Thursday, June 01, 2006


From the referenced site. Commentary follows.

'New Scientist'

'Article Preview
Review: Flock of Dodos: The evolution-intelligent design circus
03 June 2006
Amanda Gefter
Magazine issue 2554'

"At last, a documentary that gives us the chance to chuckle at the controversy that has been consuming biology teaching in the US, says Amanda Gefter AT FIRST glance, the so-called debate between evolutionary scientists and supporters of intelligent design is not very funny. But after endless discussions in the media about pseudoscientific concepts such as the "irreducible complexity" of structures like the flagella of bacteria, we could all use a good laugh. So we should thank evolutionary ecologist and film-maker Randy Olson for his documentary Flock of Dodos, which premiered last month at New York's Tribeca Film Festival.

Olson travelled around the US talking to people on both sides of the argument. What he discovered is that the debate is not about facts, it is about people. As you would expect from someone who studied at Harvard under Stephen Jay Gould, Olson treats the theory of evolution as it ought to be treated: as a long-standing explanatory framework supported by an immense amount of hard evidence. The crucial question, then, is why do so many ..."

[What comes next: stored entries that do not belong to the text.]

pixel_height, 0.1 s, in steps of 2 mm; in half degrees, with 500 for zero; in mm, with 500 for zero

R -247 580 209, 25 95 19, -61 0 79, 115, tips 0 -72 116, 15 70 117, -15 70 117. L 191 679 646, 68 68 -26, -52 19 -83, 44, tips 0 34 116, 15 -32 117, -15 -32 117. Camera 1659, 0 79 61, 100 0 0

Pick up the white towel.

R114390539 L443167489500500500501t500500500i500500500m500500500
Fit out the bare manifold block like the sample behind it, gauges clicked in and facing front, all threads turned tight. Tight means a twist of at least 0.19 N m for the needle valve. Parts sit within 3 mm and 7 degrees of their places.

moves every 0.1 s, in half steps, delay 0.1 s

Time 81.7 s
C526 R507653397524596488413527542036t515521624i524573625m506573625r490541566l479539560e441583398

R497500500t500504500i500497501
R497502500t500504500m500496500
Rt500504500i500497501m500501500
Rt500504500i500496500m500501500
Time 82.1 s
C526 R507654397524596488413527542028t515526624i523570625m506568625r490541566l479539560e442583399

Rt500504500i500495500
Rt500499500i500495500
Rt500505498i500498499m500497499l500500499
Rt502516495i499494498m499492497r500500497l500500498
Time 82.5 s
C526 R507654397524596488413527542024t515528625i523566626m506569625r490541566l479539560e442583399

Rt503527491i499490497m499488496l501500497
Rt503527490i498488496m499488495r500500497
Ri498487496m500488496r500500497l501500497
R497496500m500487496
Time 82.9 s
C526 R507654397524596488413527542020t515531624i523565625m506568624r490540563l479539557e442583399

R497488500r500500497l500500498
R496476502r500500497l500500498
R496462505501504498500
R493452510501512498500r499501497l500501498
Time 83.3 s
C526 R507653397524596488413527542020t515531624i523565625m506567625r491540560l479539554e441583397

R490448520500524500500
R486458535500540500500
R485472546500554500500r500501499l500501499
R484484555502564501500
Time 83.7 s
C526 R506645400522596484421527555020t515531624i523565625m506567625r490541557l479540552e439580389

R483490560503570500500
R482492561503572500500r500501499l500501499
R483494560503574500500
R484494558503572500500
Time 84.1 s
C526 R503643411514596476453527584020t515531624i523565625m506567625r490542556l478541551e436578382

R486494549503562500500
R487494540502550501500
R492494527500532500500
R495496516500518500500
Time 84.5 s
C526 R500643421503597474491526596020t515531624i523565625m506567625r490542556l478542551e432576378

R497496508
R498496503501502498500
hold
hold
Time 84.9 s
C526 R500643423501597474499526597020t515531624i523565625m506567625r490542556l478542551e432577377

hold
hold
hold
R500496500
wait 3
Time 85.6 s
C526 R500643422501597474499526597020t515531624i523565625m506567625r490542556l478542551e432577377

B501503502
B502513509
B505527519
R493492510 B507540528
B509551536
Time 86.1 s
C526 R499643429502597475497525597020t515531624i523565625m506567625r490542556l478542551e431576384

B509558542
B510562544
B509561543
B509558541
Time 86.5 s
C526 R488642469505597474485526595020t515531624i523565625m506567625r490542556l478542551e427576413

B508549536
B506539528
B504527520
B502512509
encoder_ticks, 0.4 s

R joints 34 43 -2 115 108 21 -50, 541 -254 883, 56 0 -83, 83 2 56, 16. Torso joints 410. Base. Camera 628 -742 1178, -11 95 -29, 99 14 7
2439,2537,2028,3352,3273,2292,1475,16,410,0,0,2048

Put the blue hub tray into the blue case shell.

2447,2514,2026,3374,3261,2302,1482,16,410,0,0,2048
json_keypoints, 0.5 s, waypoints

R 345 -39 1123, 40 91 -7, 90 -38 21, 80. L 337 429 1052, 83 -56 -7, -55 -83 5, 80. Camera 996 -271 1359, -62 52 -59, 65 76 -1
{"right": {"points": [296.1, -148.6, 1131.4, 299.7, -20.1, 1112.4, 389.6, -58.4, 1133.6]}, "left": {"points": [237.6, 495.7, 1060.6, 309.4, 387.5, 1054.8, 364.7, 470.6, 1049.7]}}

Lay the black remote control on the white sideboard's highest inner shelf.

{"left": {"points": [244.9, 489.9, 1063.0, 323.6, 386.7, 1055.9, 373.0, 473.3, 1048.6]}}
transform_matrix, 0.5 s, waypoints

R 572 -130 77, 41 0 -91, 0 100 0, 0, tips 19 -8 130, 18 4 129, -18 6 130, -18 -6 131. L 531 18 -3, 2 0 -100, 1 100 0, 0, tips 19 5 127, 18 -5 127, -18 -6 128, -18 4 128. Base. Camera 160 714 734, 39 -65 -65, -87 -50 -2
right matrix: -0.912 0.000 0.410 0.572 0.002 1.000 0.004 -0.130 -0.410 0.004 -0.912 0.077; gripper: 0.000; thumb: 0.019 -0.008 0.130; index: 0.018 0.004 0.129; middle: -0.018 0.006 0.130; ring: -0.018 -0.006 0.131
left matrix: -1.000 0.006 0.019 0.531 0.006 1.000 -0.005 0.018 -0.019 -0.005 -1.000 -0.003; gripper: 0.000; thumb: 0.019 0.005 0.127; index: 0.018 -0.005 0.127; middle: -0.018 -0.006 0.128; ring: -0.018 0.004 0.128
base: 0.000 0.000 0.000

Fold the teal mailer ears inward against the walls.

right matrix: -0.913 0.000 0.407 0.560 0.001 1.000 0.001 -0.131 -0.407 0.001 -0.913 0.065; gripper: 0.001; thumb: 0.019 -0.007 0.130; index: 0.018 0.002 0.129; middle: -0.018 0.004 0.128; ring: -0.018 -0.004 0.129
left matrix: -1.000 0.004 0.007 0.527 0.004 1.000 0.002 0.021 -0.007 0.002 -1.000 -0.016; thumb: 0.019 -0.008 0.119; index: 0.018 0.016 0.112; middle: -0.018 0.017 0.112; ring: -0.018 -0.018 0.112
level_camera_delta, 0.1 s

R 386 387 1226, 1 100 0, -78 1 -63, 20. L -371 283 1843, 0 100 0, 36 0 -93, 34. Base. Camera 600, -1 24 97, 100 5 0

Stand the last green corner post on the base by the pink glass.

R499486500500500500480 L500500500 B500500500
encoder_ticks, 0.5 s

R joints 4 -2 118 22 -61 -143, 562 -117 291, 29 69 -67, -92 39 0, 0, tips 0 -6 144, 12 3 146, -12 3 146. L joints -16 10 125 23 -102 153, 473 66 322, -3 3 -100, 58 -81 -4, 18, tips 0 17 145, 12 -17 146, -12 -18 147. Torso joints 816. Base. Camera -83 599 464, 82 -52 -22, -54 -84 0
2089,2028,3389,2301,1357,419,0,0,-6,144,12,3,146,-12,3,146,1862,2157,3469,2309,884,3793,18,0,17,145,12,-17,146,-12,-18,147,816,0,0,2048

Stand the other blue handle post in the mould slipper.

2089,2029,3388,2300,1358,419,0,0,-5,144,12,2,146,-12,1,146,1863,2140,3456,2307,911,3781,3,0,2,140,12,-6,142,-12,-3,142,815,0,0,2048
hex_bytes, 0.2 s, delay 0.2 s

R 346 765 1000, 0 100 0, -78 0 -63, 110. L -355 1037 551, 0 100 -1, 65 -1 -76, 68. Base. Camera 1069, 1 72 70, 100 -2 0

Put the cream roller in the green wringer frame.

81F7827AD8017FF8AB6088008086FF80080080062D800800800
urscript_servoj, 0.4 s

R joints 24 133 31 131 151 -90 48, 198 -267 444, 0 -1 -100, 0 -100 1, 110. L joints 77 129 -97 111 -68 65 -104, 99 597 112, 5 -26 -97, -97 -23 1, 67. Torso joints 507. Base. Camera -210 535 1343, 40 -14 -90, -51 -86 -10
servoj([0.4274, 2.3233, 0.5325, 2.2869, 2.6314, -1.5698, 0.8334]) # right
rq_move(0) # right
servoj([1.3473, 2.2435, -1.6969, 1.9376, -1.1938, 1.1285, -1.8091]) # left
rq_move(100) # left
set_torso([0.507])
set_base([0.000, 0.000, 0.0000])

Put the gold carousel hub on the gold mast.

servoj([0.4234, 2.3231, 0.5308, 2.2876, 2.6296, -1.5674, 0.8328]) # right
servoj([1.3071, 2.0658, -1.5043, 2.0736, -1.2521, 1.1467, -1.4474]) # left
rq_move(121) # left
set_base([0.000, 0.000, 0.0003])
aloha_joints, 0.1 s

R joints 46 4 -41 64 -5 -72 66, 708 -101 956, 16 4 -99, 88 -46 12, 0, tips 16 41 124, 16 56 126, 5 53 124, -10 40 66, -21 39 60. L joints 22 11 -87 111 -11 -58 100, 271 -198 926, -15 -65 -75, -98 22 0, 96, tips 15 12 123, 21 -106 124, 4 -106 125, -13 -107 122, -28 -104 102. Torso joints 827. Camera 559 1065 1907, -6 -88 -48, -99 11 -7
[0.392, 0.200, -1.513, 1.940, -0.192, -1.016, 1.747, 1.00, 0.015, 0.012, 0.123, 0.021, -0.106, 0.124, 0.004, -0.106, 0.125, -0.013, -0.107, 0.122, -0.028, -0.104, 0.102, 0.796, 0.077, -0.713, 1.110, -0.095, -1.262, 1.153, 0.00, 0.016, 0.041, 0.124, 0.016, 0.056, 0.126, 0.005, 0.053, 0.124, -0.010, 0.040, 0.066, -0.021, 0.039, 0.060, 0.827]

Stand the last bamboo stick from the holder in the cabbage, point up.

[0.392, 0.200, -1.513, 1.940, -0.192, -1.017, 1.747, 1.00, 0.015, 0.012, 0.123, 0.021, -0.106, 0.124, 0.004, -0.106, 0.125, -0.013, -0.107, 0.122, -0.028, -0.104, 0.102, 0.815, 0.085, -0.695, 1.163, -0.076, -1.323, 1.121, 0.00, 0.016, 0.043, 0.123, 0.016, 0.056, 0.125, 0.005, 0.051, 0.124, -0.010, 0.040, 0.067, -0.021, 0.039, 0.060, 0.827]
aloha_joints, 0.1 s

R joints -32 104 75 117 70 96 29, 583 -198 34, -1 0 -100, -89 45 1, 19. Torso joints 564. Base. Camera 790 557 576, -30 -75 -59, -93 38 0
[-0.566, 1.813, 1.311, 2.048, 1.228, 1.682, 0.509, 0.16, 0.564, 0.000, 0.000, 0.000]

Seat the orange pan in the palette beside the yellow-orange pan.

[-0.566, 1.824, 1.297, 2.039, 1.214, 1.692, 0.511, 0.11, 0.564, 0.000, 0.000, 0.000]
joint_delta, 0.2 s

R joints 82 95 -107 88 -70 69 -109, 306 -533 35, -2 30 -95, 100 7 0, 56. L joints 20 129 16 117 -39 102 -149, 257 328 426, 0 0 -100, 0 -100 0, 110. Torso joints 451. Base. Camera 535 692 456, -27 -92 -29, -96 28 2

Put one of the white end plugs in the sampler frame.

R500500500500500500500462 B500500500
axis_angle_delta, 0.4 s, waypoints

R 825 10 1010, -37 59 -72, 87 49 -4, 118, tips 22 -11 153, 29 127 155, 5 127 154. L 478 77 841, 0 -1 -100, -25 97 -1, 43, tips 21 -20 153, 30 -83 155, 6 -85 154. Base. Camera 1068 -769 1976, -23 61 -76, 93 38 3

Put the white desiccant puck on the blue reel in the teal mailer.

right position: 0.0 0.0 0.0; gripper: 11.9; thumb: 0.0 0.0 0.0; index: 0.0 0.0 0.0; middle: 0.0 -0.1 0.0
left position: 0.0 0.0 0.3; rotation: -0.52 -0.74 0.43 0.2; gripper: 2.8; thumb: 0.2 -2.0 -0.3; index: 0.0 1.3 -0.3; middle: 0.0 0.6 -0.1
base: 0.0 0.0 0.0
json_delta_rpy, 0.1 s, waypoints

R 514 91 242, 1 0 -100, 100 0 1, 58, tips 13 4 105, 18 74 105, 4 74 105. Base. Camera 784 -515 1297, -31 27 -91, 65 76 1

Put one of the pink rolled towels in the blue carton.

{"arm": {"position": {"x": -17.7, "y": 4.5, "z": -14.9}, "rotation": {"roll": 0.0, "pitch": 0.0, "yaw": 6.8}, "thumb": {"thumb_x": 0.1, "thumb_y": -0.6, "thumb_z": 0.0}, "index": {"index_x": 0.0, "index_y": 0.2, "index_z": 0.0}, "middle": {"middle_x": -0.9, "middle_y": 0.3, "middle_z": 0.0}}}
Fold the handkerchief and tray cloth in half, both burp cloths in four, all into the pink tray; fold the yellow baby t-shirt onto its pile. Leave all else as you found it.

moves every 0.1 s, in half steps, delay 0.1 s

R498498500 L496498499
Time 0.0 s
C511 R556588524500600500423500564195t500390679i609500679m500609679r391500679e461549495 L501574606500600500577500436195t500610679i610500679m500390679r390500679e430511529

[Bradford]: The article continues and is accesible to subscribers. In this brief snippet though the author put forth familiar criticisms indicating that she, like many others, either does not understand the term irreducible complexity or does not appreciate the inability of the theory of evolution to explain how basic and universal biological systems, fitting the definition of irreducible complexity, evolved. Why limit our focus to the bacterial flagellum? Why not take a look at a universal irreducibly complex system that enables the synthesis of the proteins found in all systems and all organisms. The pseudoscientific reference indicates that accounting for its evolution should be a piece of cake particularly given the author's claims about the "long-standing explanatory framework supported by an immense amount of hard evidence" that is said to describe evolution. The protein synthesis function can be broken down into an analysis of transcription and translation sub-functions. Among the biochemical components is a complex of proteins essential to protein synthesis and a variety of RNA and of course the transcribed DNA. The multiple interacting parts to this functional system fits the term irreducibly complex which is nothing more than a descriptive phrase. Whether an evolutionary path to a particular irreducibly complex biological system is supported by evidence is a separate issue. Are there any non-pseudoscientific pathways to the protein synthesis function? Given the bombast and arrogance that typically characterizes Darwinian approaches to Behe's irreducible complexity, one would expect ready answers to questions as to how basic cellular functions and biochemical pathways evolved. Did the protein synthesis function evolve gradually through incremental steps; each one providing the next link in the chain? Is that an apt analogous device?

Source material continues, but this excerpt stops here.